Noting that meaning in life is based on value also directs us to what we should do in order to increase meaningfulness in our lives: we should enhance what we take to be valuable in our lives. We can either import new aspects of value into our lives; augment already existing aspects of value; or de-trivialise and re-sensitise ourselves to existing value that, through familiarity and habit, we have stopped noticing. Many people, including those who take their lives to be insufficiently meaningful, dedicate more time and effort in one evening to considering which film to go to than they do in their whole lifetime to considering what would make their lives more meaningful.

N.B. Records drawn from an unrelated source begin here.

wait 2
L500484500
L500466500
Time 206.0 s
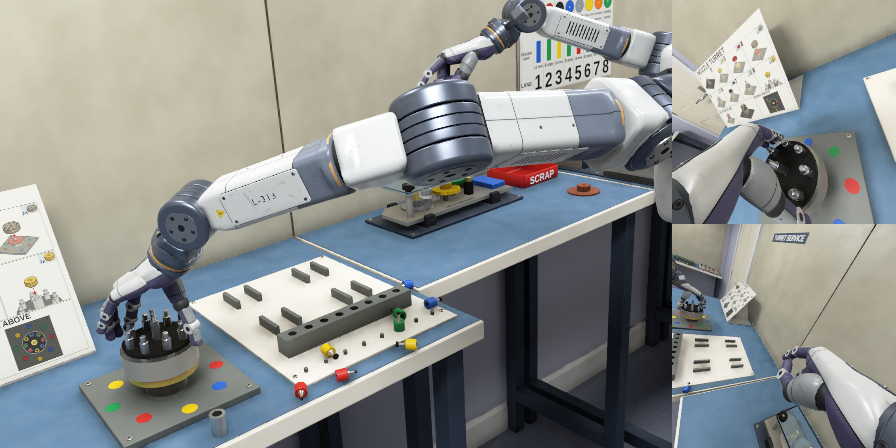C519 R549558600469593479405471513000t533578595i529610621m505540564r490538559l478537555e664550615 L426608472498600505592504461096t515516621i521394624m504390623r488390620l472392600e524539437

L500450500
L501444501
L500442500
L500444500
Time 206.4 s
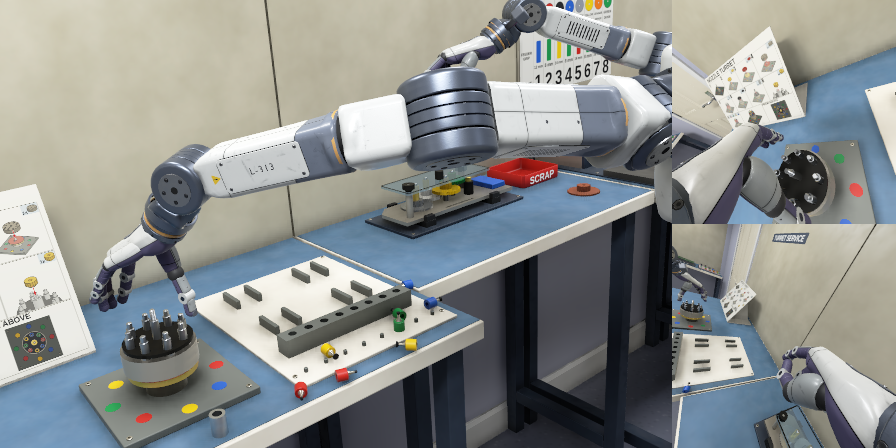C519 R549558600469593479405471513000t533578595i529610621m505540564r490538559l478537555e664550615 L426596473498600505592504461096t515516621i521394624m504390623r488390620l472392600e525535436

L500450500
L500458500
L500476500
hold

The last implication I have the space to discuss here relates to uniqueness. Many people believe that in order to be meaningful, their life has to be unique. However, in most spheres of value, uniqueness is not important. Admittedly, it is important in a few spheres: for example, in creative art, value depends (among other things) on originality; just repeating what other artists have already created is not considered to be of value. Originality, in turn, presupposes uniqueness, at least at the time the artwork is presented. Similarly, scientific and scholarly achievement is valued (among other things) for its originality and innovation. Just repeating someone else’s findings does not carry much worth. And that too means, of course, that at the time the scientific findings are first presented, they have to be unique.

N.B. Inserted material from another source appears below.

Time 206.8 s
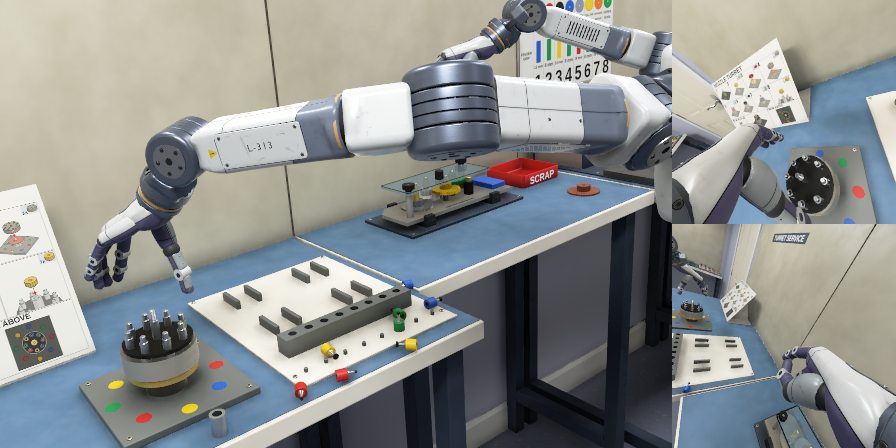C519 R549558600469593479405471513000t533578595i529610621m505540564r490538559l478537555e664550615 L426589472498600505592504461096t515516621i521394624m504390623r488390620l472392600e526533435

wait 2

However, in many other spheres of value – indeed, in most of them – uniqueness is not important. A person I know volunteered for several months in an immunisation project in Africa. What he did was not unique; it was quite similar to what other volunteers did. The value in his activity did not have to do with its uniqueness but, rather, with his help in preventing disability and death and alleviating suffering. Likewise, what makes the love between a parent and a baby valuable is not its difference from all other love between other parents and babies; the value is in the warmth and emotional closeness. This value is not decreased if other people, too, enjoy a very similar connection. This holds true also of aesthetic or mystical experiences. What one goes through in such experiences may well be quite similar to what others go through when they have their own such experiences. It is not the specific differences between one’s own and others’ aesthetic or mystical experiences that make these experiences valuable. Uniqueness is not important here. This is also true of the worth of honesty, joy, responsibility, health, curiosity, and most other spheres of value. The insistence on uniqueness, then, is yet another mistake about the meaning of life. This mistake, like the earlier ones mentioned above and many others which I do not have here the space to discuss, leads some people to unnecessarily see their lives as insufficiently meaningful and to miss ways of enhancing meaning in life.